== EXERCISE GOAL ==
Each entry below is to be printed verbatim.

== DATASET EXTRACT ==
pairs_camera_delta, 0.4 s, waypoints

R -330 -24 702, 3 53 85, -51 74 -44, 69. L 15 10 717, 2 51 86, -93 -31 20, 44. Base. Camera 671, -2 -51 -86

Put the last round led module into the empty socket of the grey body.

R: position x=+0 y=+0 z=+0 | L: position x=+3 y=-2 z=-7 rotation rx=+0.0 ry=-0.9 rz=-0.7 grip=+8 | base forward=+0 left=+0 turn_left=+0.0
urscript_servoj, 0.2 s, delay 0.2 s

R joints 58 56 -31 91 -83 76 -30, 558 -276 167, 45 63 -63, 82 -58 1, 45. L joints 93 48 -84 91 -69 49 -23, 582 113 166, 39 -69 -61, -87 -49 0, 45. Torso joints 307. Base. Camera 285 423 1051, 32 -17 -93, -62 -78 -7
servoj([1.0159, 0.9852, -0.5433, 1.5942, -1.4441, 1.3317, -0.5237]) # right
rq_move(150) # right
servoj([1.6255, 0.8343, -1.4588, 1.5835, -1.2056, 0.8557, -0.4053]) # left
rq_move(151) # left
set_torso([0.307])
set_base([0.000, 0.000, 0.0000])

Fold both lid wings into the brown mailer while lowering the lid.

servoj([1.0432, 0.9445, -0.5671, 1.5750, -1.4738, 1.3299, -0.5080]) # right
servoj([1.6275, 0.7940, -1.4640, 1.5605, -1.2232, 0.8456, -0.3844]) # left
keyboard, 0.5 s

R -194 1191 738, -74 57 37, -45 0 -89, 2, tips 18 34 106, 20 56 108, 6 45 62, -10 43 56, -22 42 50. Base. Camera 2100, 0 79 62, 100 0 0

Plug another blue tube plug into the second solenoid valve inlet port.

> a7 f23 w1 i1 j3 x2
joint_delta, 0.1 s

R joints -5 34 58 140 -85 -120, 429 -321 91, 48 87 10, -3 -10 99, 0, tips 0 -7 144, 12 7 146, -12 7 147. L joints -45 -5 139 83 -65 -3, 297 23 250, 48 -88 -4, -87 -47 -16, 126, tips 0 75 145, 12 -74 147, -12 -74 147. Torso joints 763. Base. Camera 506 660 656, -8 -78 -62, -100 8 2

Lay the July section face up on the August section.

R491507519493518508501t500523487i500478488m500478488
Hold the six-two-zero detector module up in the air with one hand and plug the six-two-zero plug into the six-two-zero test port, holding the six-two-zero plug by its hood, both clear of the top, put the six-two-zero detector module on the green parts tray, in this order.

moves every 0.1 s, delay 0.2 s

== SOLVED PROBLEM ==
pairs_camera_delta, 0.4 s, waypoints

R -330 -24 702, 3 53 85, -51 74 -44, 69. L 15 10 717, 2 51 86, -93 -31 20, 44. Base. Camera 671, -2 -51 -86

Put the last round led module into the empty socket of the grey body.

R: position x=+0 y=+0 z=+0 | L: position x=+3 y=-2 z=-7 rotation rx=+0.0 ry=-0.9 rz=-0.7 grip=+8 | base forward=+0 left=+0 turn_left=+0.0
urscript_servoj, 0.2 s, delay 0.2 s

R joints 58 56 -31 91 -83 76 -30, 558 -276 167, 45 63 -63, 82 -58 1, 45. L joints 93 48 -84 91 -69 49 -23, 582 113 166, 39 -69 -61, -87 -49 0, 45. Torso joints 307. Base. Camera 285 423 1051, 32 -17 -93, -62 -78 -7
servoj([1.0159, 0.9852, -0.5433, 1.5942, -1.4441, 1.3317, -0.5237]) # right
rq_move(150) # right
servoj([1.6255, 0.8343, -1.4588, 1.5835, -1.2056, 0.8557, -0.4053]) # left
rq_move(151) # left
set_torso([0.307])
set_base([0.000, 0.000, 0.0000])

Fold both lid wings into the brown mailer while lowering the lid.

servoj([1.0432, 0.9445, -0.5671, 1.5750, -1.4738, 1.3299, -0.5080]) # right
servoj([1.6275, 0.7940, -1.4640, 1.5605, -1.2232, 0.8456, -0.3844]) # left
keyboard, 0.5 s

R -194 1191 738, -74 57 37, -45 0 -89, 2, tips 18 34 106, 20 56 108, 6 45 62, -10 43 56, -22 42 50. Base. Camera 2100, 0 79 62, 100 0 0

Plug another blue tube plug into the second solenoid valve inlet port.

> a7 f23 w1 i1 j3 x2
joint_delta, 0.1 s

R joints -5 34 58 140 -85 -120, 429 -321 91, 48 87 10, -3 -10 99, 0, tips 0 -7 144, 12 7 146, -12 7 147. L joints -45 -5 139 83 -65 -3, 297 23 250, 48 -88 -4, -87 -47 -16, 126, tips 0 75 145, 12 -74 147, -12 -74 147. Torso joints 763. Base. Camera 506 660 656, -8 -78 -62, -100 8 2

Lay the July section face up on the August section.

R491507519493518508501t500523487i500478488m500478488
Hold the six-two-zero detector module up in the air with one hand and plug the six-two-zero plug into the six-two-zero test port, holding the six-two-zero plug by its hood, both clear of the top, put the six-two-zero detector module on the green parts tray, in this order.

moves every 0.1 s, delay 0.2 s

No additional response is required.